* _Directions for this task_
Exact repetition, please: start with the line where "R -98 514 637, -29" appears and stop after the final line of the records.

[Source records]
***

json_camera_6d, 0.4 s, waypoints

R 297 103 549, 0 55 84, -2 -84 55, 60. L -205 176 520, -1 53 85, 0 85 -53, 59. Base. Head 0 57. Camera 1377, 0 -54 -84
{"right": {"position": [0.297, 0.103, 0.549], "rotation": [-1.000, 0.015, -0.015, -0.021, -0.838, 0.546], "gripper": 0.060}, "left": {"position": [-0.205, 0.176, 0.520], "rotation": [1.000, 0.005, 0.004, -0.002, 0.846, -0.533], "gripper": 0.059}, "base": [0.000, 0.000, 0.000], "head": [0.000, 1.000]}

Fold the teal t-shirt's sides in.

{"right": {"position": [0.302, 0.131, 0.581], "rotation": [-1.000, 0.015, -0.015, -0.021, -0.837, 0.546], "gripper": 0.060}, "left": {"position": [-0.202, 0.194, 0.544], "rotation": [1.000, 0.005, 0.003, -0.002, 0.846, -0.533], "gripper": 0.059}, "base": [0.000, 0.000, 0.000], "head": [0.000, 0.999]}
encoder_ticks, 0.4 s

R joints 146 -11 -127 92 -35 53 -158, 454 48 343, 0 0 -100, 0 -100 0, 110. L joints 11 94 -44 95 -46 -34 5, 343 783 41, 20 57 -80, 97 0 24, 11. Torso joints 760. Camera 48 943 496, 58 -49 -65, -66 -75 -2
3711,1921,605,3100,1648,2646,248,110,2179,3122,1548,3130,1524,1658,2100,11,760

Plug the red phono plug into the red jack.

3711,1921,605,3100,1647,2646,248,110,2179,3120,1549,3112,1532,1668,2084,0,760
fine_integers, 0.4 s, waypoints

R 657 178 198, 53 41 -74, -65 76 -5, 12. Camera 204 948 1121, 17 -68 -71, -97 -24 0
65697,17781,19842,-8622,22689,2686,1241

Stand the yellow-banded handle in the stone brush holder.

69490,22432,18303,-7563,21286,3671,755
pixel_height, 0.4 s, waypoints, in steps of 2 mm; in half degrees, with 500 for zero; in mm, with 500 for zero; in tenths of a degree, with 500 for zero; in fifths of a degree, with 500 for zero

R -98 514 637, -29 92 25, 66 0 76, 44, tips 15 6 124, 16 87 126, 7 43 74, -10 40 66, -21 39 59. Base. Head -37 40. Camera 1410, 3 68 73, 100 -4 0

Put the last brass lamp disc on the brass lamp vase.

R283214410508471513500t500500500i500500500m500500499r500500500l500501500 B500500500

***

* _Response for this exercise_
R -98 514 637, -29 92 25, 66 0 76, 44, tips 15 6 124, 16 87 126, 7 43 74, -10 40 66, -21 39 59. Base. Head -37 40. Camera 1410, 3 68 73, 100 -4 0

Put the last brass lamp disc on the brass lamp vase.

R283214410508471513500t500500500i500500500m500500499r500500500l500501500 B500500500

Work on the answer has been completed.